Detrás de la «descentralización» hay un fundador con derechos especiales.
El fundador (Artur Arakelian) no tiene derechos especiales - un nombre conocido figura en los documentos como factor de riesgo, no como privilegio. El único órgano de decisión es la Asamblea DAO (todos los Earthlings verificados). Transcurre un periodo de transición, pero incluso en él los fundadores no pueden modificar la Declaración, privar a nadie de su estatus, gastar recursos con fines personales ni bloquear la descentralización; sus atribuciones solo se estrechan.
Democracia directa = tiranía de la mayoría del 51%.

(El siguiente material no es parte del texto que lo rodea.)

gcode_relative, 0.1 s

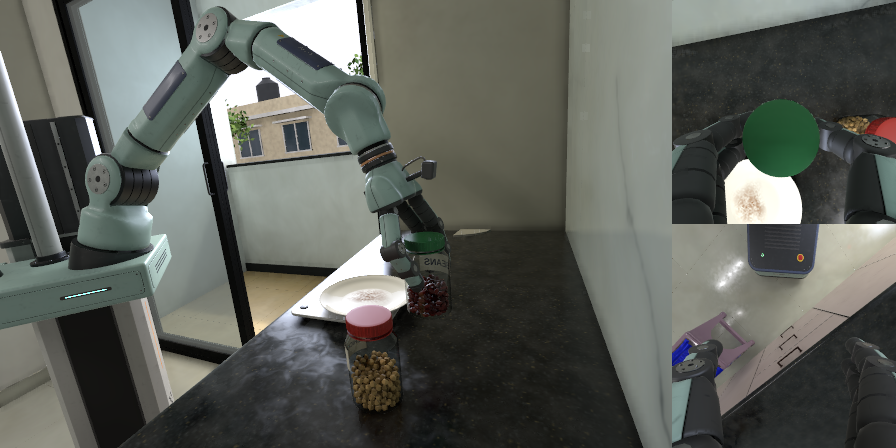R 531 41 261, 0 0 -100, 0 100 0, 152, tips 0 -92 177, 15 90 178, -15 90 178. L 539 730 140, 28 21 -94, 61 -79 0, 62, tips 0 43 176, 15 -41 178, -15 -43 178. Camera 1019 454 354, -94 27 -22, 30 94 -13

Una parte de los derechos queda fuera del alcance de cualquier votación: el núcleo inmutable de la Declaración no puede derogarse ni por unanimidad. El fin de la arquitectura es dispersar el poder de modo que no se acumule en nadie, incluida la mayoría. La pertenencia es inalienable, y en las decisiones que afectan a minorías rigen umbrales elevados y mecanismos adicionales para tener en cuenta sus intereses.
¿Qué impide que un grupo estrecho (ballenas, el equipo técnico) tome el timón?
El amo es siempre acumulación; suprima la acumulabilidad de la fuerza decisoria y no habrá con qué componer a un amo. El voto está ligado uno a uno a una persona viva y verificada, no se compra ni se deriva del dinero, la reputación o el cargo; los fundamentos quedan fuera de las votaciones. En lugar de un guardián (que él mismo se volvería dueño) hay código abierto y reproducible y el derecho de salida: una arquitectura capturada el pueblo la abandona, y la ganancia de la captura decae. El resto no cerrado - la capa de infraestructura (claves, servidores) - se nombra con honestidad y se acota mediante la transparencia y el derecho de salida.
«Una persona, un voto» es fácil de proclamar. Técnicamente es indemostrable.
El voto está ligado a un earthling confirmado biométricamente mediante un pasaporte SBT intransferible (blockchain Polygon, contrato públicamente verificable). La unicidad biométrica y la comprobación de liveness descartan las cuentas secundarias, los bots y los deepfakes; un hash irreversible impide registrarse dos veces. Ni la reputación, ni el volumen de tokens, ni la delegación añaden peso - el principio es absoluto.
El Consejo Independiente de expertos es un senado en la sombra que en realidad gobierna.
El Consejo es estrictamente consultivo: sus dictámenes son solo recomendaciones, no puede bloquear las decisiones de la DAO, carece de derecho de veto y no interviene en las finanzas. Su fuerza reside en la reputación, no en las atribuciones. Y todavía no está constituido: es un metainstituto en proyecto, no un órgano en funcionamiento.
Se puede expulsar a un participante o forzar la salida del disidente.
No. La pertenencia es inalienable: no se puede excluir del pueblo bajo ninguna circunstancia, la salida es solo por voluntad propia. Ante las infracciones se aplican restricciones graduadas de acceso a los servicios (seis niveles, con derecho a defensa y a recurso a través de la DAO), pero atañen al acceso, no a la pertenencia al pueblo.
Sobre el papel una «DAO pura», pero en la práctica surgirán ministros y facciones.
By design no hay partidos, cargos ni órganos ejecutivos. Solo existen estructuras técnicas de servicio sin derecho a decidir: los Core Nodes (coordinación, hasta 6 personas, rotación cada 6 meses) y el Emergency Multisig (seguridad urgente, límite de 5 000 EC, ratificación por la DAO en 7 días), ambas revocables por votación. Votan solo las personas en persona; las células, las personas jurídicas y cualquier estructura no tienen voto colectivo.
Si la arquitectura se anquilosa o es capturada, el participante queda atrapado.
La salida es incondicional y no requiere explicaciones. El código es abierto y reproducible: las personas se marchan a una versión no capturada. La continuación legítima no se reconoce por la copia del código, sino por tres rasgos infalsificables - el núcleo inmutable conservado, la voluntad de personas verificadas (una persona, un voto) y la continuidad de los procedimientos; la legitimidad la portan las personas, no los servidores ni el repositorio.